Maharal explains each of the views presented, starting with Rabbi Tarfon. Similar to his comment before, Maharal explains Rabbi Tarfon's view as relating to the fact that the observance of commandments is a basic need; something man needs to do in order to attain completion as a human being. What about Torah study? Maharal here gives an analogy, comparing the observance of commandments to bread and Torah to wine. Even though wine is the more expensive and a more highly-prized product, says the Maharal, bread is still the basic staple of human sustenance. In the same way, even though Torah study may be more valuable in that it allows man to attain intellectual heights, the observance of commandments is more essential. Rabbi Akiva, on the other hand, thought to attribute  more importance to the "wine" - the study of Torah - which connects man to the world of the eternal.
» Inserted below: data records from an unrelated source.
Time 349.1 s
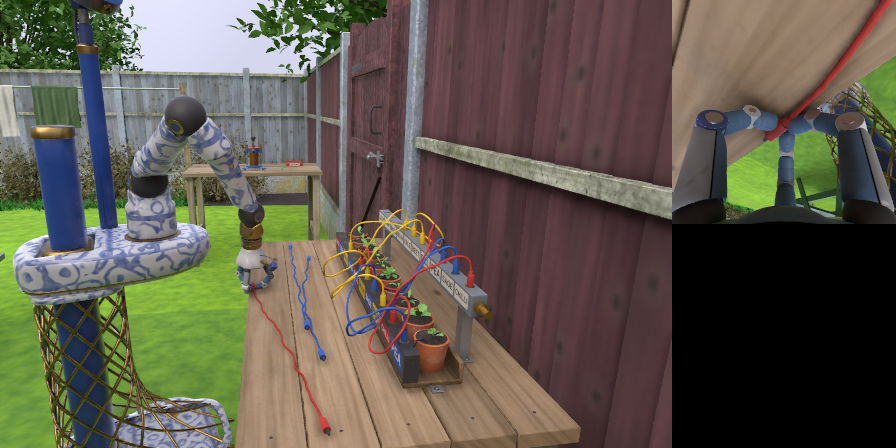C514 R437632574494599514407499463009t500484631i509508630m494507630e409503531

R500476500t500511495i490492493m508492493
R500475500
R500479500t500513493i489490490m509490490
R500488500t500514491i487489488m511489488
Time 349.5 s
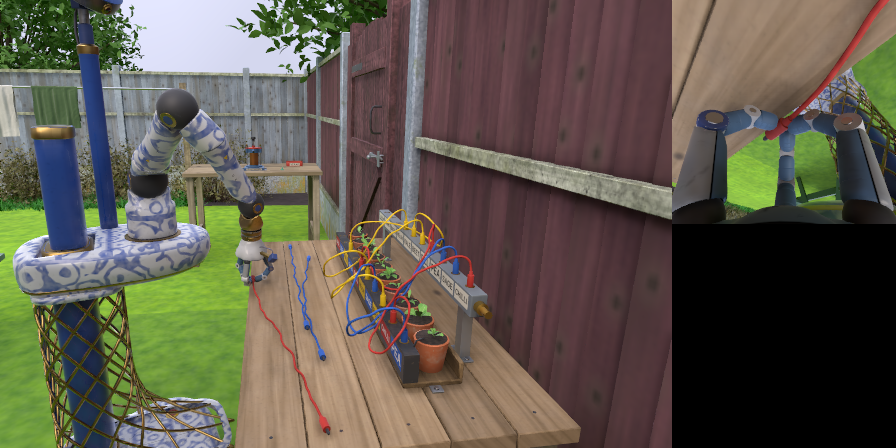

The view of the sages, in the Maharal's interpretation, is simply that the Torah has two benefits: not only does it connect man to the spiritual/intellectual plane, it also teaches him the proper way to act in terms of the observance  of the commandments. So in this sense Torah study isn't just "wine", it has elements of the "bread" as well.

Finally we arrive at the view of Rabbi Yossi, which the Maharal elaborates upon in greater detail. Maharal first notes that all the commandments mentioned by Rabbi Yossi have the element of "sanctity", that is, challah, tithes, and the Jubilee year are all called "holy" at various points in the written Torah. Maharal claims that these commandments are exemplars of different aspects of the physical world that can attain sanctity.
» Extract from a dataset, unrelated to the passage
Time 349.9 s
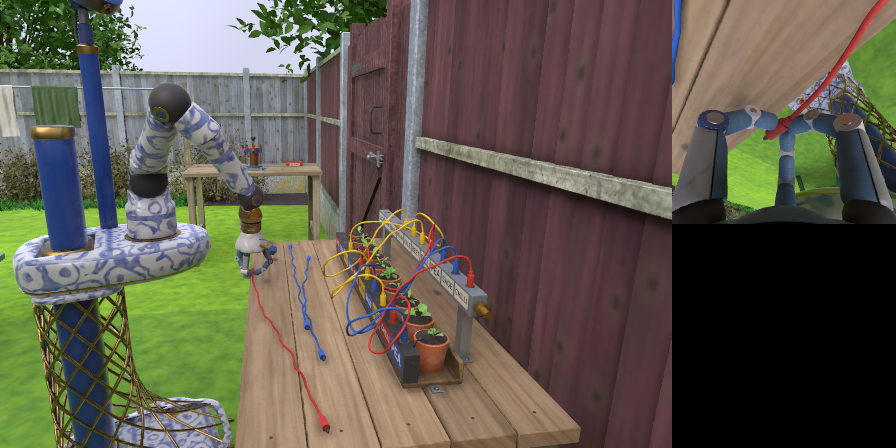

Challah, which is an obligation that pertains to flour and water that have mixed together to become dough, is analogous to the matter we encounter on a regular basis - that is, complex matter, combined of multiple atomic parts. Food, paper, trees, humans, etc. all consist of multiple "simples" combined together, just like dough consists  of flour and water. The Midrash explicitly compares man to dough, in fact; God's making of man from the earth in Genesis is seen by Bereishit Rabbah as akin to a woman kneading flour and water together to make dough. However, man is more than just a complex object; he is a sanctified complex object, comparable to the challah which is separated from the dough after it is kneaded and declared holy.

Tithing, which is an obligation pertaining to raw grain, corresponds to simple, atomic objects, just like raw grain. The commandment to separate tithes demonstrates the ability of atomic objects to also become sanctified.
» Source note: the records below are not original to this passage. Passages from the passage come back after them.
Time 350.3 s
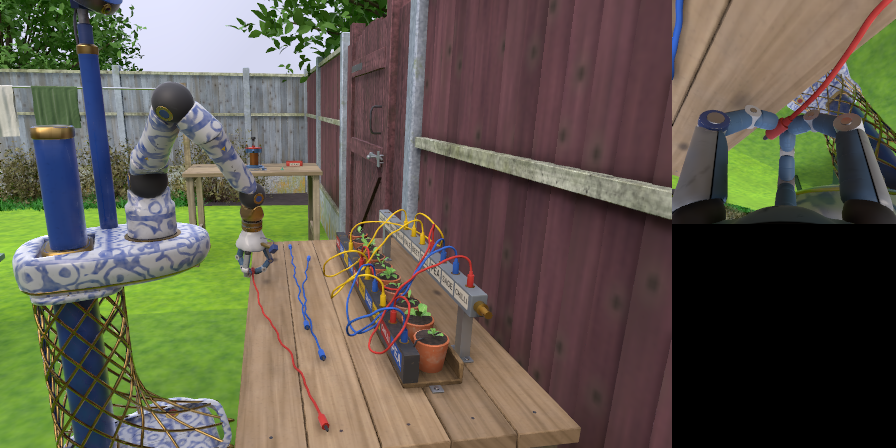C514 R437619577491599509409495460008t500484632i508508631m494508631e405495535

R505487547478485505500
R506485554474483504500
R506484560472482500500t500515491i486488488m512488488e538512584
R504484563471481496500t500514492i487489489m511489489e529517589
Finally, the Jubilee year is an example of temporal - as opposed to material - sanctification. The Jubilee comes as the 50th year after 7 of the 7-year sabbatical cycles, the sabbatical cycles representing temporal existence and the 50th year representing something that connects to temporal existence but also surpasses it, as the Jubilee year is not considered part of the 7-year cycle. So the Jubilee year has one foot inside of time and one foot outside of time, so to speak.

According to Maharal, Rabbi Yossi has moved from complex objects (challah) to simple\atomic objects (tithes) to the edge of temporal existence itself (the Jubilee year). However, Torah precedes all of these things, because it exists entirely in the intellectual domain, and is thus superior to anything that is constrained by matter and time.